Hyeon Jun Sim, Hocheol Gwac, Seon Jeong Kim, Jae-Min Oh, Changsoon Choi
Department of Energy and Materials Engineering, Dongguk University-Seoul, Seoul 04620, South Korea
Department of Electronic Engineering and Biomedical Engineering, Hanyang University, Seoul 04763, South Korea
*Corresponding author.E-mail: jaemin.oh@dongguk.edu, pccs2004@hanyang.ac.kr.

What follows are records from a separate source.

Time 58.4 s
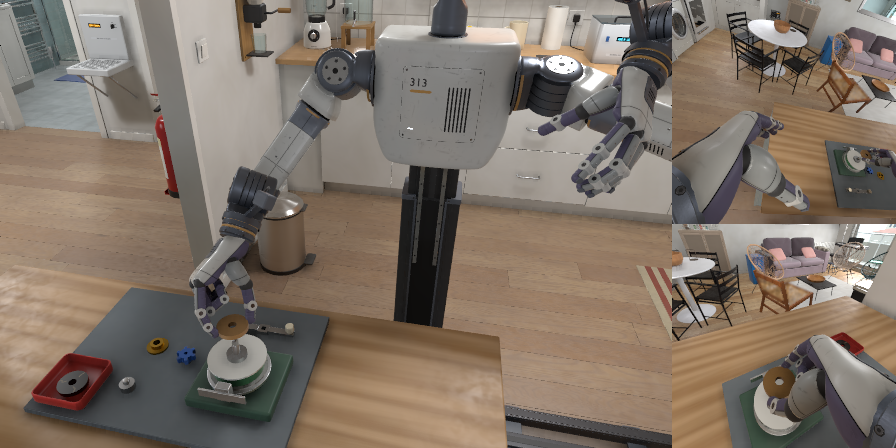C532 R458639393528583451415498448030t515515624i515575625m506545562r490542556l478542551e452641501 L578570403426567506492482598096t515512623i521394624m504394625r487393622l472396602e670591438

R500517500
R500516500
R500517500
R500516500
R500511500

원문 링크 : https://doi.org/10.1016/j.cej.2024.153486
Abstract
Hygroelectric energy harvesting that uses ambient humidity change to produce electricity is considered important technology in wearable energy sources and self-powered sensors. However, most of these generators are 2-dimensional structures (e.g., film type) and have a low softness with limited elasticity, limiting their wider application, especially in the field of wearable devices. To address the issue, we developed here a soft and highly elastic hygroelectric fiber that consists of hetero-chemically treated carbon nanotube buckles: highly oxidized zone, and non-oxidized pristine carbon nanotubes. By the proton generation in response to ambient humidity change and consequent diffusion from the oxidized carbon nanotube buckle to the pristine one, our hygroelectric fiber generates a high open-circuit voltage (80 mV), a short-circuit current (6 mA/m2), and a peak power density (2.5 mW/m2). The present fiber generator also shows a high elasticity up to 100 % strain and an average Young’s modulus of less than 0.47 MPa, which are much elastic and softer than previously reported hygroelectric generators. Textile type hygroelectric energy harvester is also demonstrated by weaving fiber generators into the commercialized textile, which enables non-invasive measurement of humidity in respiration corresponding to body activity and real-time tracking of breath of the human.